А ближе к вечеру ударил настоящий ливень. Не придется нам нынче работать, думал я: АВМ не имел навеса, и под дождем на нем не работали, поскольку мокрая мука быстро загнивала в мешках. Но к приезду грузовика дождь прекратился. Когда мы приехали к агрегату, уже светило солнце и дядя Федя, матерясь, разжигал давно остывшую форсунку. У первой смены был такой довольный вид, будто они весь день спали на куче мешков под бункером: скорее всего, это соответствовало действительности. На площадке высилась гора непереработанной травы. Сильно мокрая, она уже начала «гореть»: зеленая масса дымилась и обжигала ноги через сапоги. Мы принялись за работу напряженно и споро. Аркашка не отлынивал, но так ругался каждую минуту, что без него дело пошло бы, наверное, быстрее.
— Слышьте, мужики, — сдвинув набок кепку, виновато сказал дядя Федя, когда мы трое — Славка, Володя и я — отдыхали на подножке автобуса. — Придется вам сегодня чуть подольше поработать, а то трава за ночь перегорит вся к такой-то матери. Вы как насчет этого, а?
Мы со Славкой промолчали, а Володя ответил за всех:
— Надо, так надо.
Прекрасное и беспощадное слово «надо». Надо, так надо, и все ясно. И мы пахали, вкалывали, ломили… Какие еще слова годились, чтоб охарактеризовать нашу работу? Как надо, раз было надо… Сырая трава сделалась чертовски тяжелой, и Степан, уже собравшийся уезжать, посоветовал нам включить измельчитель. Как-никак, он стоял на полпути к бункеру. Масса и так была достаточно мелкой — жуткий аппарат ревел практически на холостом ходу, прогоняя через себя травяную кашу. Страшно, как загнанный зверь, иногда захлебываясь сырым вязким месивом — но все-таки без устали кидал в бункер зеленую кашу.

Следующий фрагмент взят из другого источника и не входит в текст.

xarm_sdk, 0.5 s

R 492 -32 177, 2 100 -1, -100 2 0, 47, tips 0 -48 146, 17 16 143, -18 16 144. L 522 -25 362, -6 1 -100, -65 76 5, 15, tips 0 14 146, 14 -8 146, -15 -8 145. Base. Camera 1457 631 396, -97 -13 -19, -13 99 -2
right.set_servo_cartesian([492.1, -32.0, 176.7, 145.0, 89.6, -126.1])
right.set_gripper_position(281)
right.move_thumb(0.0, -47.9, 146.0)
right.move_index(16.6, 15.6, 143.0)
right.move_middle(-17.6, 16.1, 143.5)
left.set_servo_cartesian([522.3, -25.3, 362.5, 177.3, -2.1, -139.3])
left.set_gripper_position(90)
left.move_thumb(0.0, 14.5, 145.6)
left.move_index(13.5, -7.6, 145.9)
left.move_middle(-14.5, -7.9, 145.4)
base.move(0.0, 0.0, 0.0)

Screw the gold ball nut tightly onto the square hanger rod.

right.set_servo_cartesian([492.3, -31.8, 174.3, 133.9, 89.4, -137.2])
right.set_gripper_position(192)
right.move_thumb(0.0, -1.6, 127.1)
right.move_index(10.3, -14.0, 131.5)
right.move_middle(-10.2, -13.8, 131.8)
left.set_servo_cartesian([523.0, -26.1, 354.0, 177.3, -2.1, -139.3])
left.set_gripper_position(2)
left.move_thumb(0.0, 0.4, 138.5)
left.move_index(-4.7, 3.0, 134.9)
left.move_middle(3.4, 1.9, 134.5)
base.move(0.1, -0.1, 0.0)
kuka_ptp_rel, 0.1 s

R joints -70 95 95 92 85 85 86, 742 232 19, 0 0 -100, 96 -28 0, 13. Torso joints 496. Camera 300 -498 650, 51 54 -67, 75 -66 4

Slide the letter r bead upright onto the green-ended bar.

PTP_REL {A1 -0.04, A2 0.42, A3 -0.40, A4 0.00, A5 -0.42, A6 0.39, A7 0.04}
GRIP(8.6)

После двухсотого мешка мы сбились со счета. И дали еще, наверное, штук пятьдесят. Шофер приехал, как обычно, в одиннадцать часов, но на площадке оставалась трава, и мы продолжали работать. Аркашка подошел к Володе и хотел сказать, что пора ехать в лагерь — Володя тихо послал его, и он умолк. Мы устали, как сволочи, но не ощущали ничего, словно открыли второе дыхание. Нами овладел злой азарт горячей работы, настоящей битвы. Битвы за траву. За травяную муку. За корм — а значит, за мясо и молоко. За жизнь… И мы вламывали так, будто делали главное, единственное и последнее дело своей жизни.
Шофер терпеливо ждал. Около часу ночи остатки травы ушли из бункера и дядя Федя торжественно завернул кран, прекращая подачу солярки. Агрегат грохотал еще минут пятнадцать. Потом остановились визгливые цепи, замер огромный барабан; падая на басовую ноту, умолк вой дробилки. И на нас обрушилась тишина. Необъятная, хрустальная тишина, пробиваемая лишь тонким стрекотом сверчков. Погас прожектор. И только тут мы почувствовали, как адски, нечеловечески устали. Мы дотащились до грузовика, растолкали мертво спавшего шофера и с трудом перевалились через борт…
Машина ехала сквозь черноту ночи по неровному проселку, гоня перед собой желтое световое пятно. Мы уже не стояли и даже не сидели на корточках — а лежали, прислонясь к ребрам. На ухабах кузов подкидывало и мы бились обо все, что торчало. Но боли не чувствовалось. Не чувствовалось вообще ничего, только свинцовая тяжесть усталости.
Дорога, переезд, деревня, кладбище, паром… В лагере у костра шли танцы. Кто-то радостно закричал, увидев грузовик, кто-то даже выбежал навстречу. Мы ничего не видели кругом себя. С закрытыми глазами вывалились из кузова, приняли на кухне по паре кружек остывшего молока — больше ничего уже не хотелось — и повалились по палаткам. Костер, песни, танцы, ночные разговоры — все это было сегодня не для нас.